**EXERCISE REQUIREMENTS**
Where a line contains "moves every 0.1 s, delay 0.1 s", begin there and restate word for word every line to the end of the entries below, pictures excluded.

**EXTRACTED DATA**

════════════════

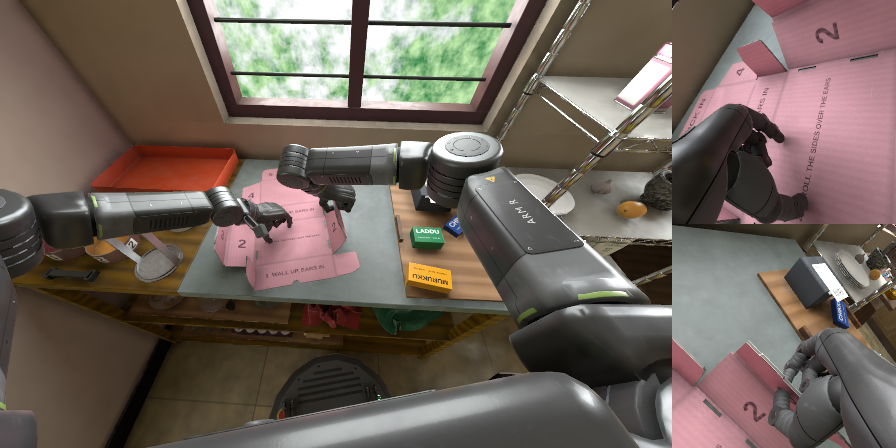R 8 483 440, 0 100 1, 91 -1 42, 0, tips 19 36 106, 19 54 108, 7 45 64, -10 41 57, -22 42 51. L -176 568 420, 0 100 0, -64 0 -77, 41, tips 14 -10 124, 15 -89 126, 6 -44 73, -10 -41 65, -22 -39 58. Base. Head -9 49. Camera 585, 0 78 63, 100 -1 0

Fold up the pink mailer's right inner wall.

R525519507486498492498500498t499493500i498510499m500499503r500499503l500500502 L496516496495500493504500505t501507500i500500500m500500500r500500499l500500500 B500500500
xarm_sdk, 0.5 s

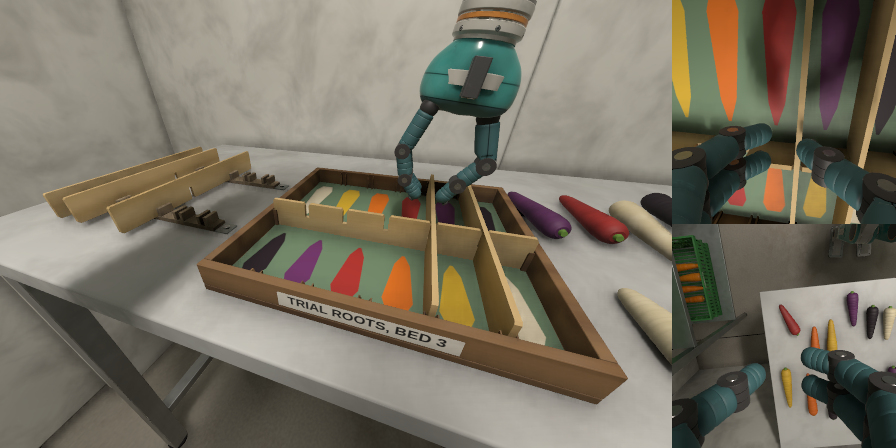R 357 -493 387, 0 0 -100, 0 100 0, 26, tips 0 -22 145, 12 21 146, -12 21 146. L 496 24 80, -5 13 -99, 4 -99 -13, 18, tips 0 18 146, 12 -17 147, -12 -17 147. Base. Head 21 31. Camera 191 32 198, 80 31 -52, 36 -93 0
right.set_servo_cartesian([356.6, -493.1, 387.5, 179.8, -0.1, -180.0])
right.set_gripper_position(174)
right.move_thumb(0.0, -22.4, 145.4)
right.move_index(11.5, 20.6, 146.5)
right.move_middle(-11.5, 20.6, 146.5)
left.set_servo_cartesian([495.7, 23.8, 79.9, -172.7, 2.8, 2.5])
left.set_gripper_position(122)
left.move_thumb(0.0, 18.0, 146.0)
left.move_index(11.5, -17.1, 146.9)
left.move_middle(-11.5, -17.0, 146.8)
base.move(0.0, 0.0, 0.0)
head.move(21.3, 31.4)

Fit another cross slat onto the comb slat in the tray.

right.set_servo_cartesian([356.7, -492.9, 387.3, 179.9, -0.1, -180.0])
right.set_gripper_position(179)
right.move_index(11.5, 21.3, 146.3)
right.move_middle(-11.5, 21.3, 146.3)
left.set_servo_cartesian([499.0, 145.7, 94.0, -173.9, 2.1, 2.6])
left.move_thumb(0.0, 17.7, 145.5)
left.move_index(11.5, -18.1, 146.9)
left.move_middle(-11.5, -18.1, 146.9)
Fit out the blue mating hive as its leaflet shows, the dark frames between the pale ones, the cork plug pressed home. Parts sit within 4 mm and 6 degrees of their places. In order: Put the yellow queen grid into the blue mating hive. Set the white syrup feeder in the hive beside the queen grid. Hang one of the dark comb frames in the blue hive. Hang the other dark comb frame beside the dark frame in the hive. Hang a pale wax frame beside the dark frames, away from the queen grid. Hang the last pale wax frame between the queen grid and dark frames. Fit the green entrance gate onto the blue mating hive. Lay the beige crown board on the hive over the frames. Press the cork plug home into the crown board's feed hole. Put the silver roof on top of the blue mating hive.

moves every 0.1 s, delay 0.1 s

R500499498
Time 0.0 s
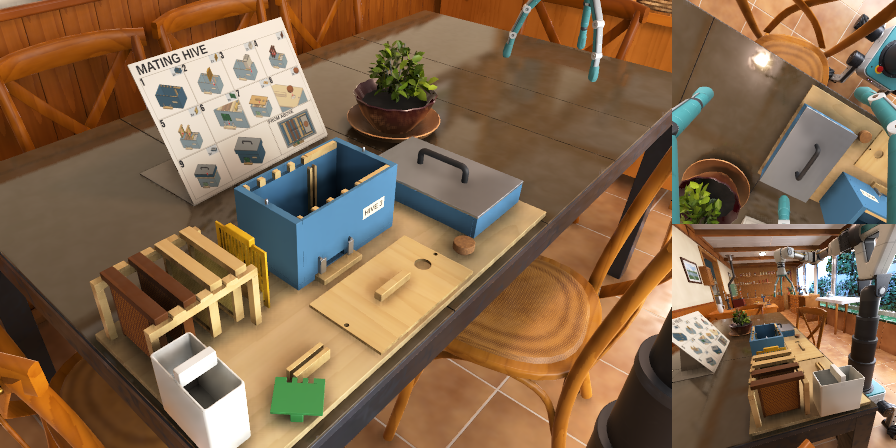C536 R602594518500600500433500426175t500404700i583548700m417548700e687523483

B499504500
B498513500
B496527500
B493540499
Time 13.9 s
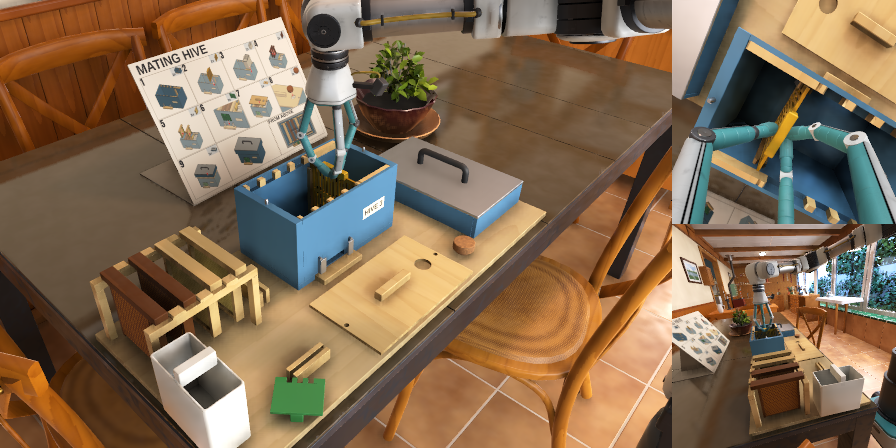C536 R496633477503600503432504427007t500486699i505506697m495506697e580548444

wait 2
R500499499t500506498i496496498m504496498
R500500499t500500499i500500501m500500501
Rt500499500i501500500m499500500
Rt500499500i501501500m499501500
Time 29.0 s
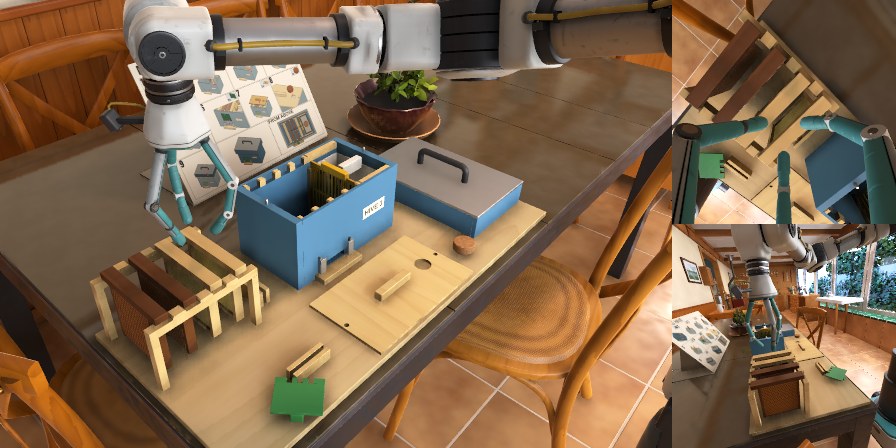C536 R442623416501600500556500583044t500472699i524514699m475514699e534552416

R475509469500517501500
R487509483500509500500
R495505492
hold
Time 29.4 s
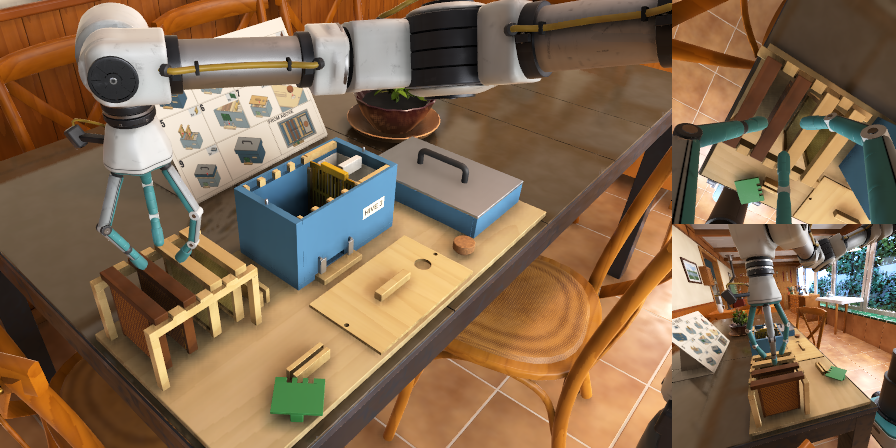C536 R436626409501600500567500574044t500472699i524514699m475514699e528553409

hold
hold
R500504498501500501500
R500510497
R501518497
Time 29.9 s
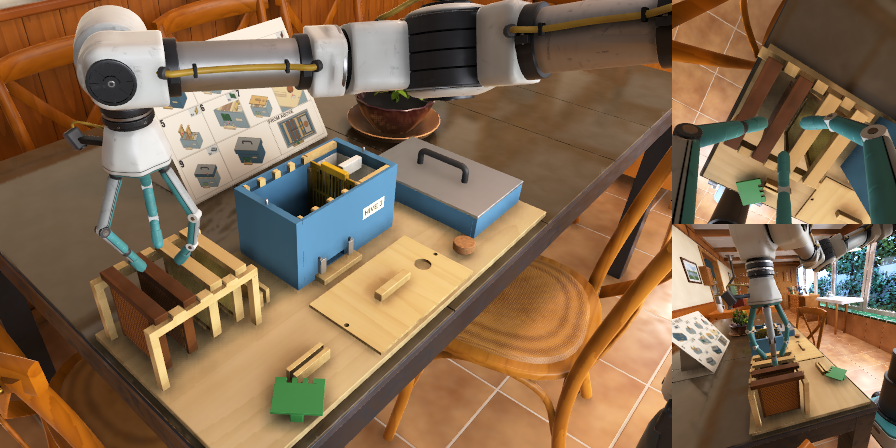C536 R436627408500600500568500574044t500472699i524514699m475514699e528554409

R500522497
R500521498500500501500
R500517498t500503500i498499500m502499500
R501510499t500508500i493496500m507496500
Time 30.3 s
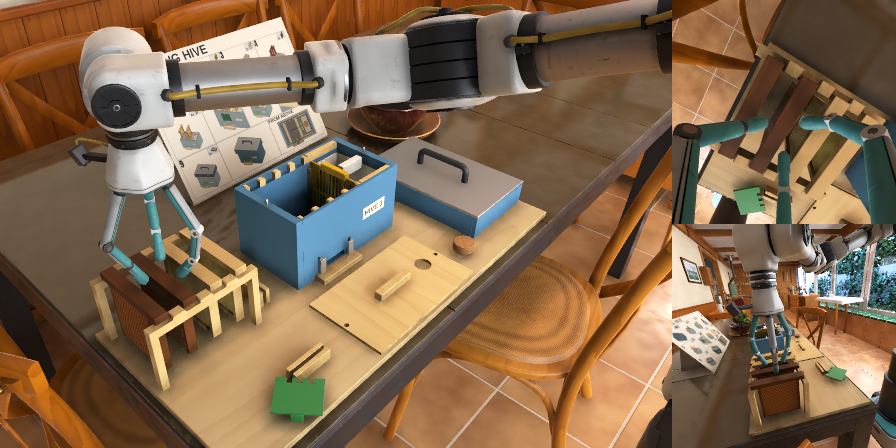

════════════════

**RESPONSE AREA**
moves every 0.1 s, delay 0.1 s

R500499498
Time 0.0 s
C536 R602594518500600500433500426175t500404700i583548700m417548700e687523483

B499504500
B498513500
B496527500
B493540499
Time 13.9 s
C536 R496633477503600503432504427007t500486699i505506697m495506697e580548444

wait 2
R500499499t500506498i496496498m504496498
R500500499t500500499i500500501m500500501
Rt500499500i501500500m499500500
Rt500499500i501501500m499501500
Time 29.0 s
C536 R442623416501600500556500583044t500472699i524514699m475514699e534552416

R475509469500517501500
R487509483500509500500
R495505492
hold
Time 29.4 s
C536 R436626409501600500567500574044t500472699i524514699m475514699e528553409

hold
hold
R500504498501500501500
R500510497
R501518497
Time 29.9 s
C536 R436627408500600500568500574044t500472699i524514699m475514699e528554409

R500522497
R500521498500500501500
R500517498t500503500i498499500m502499500
R501510499t500508500i493496500m507496500
Time 30.3 s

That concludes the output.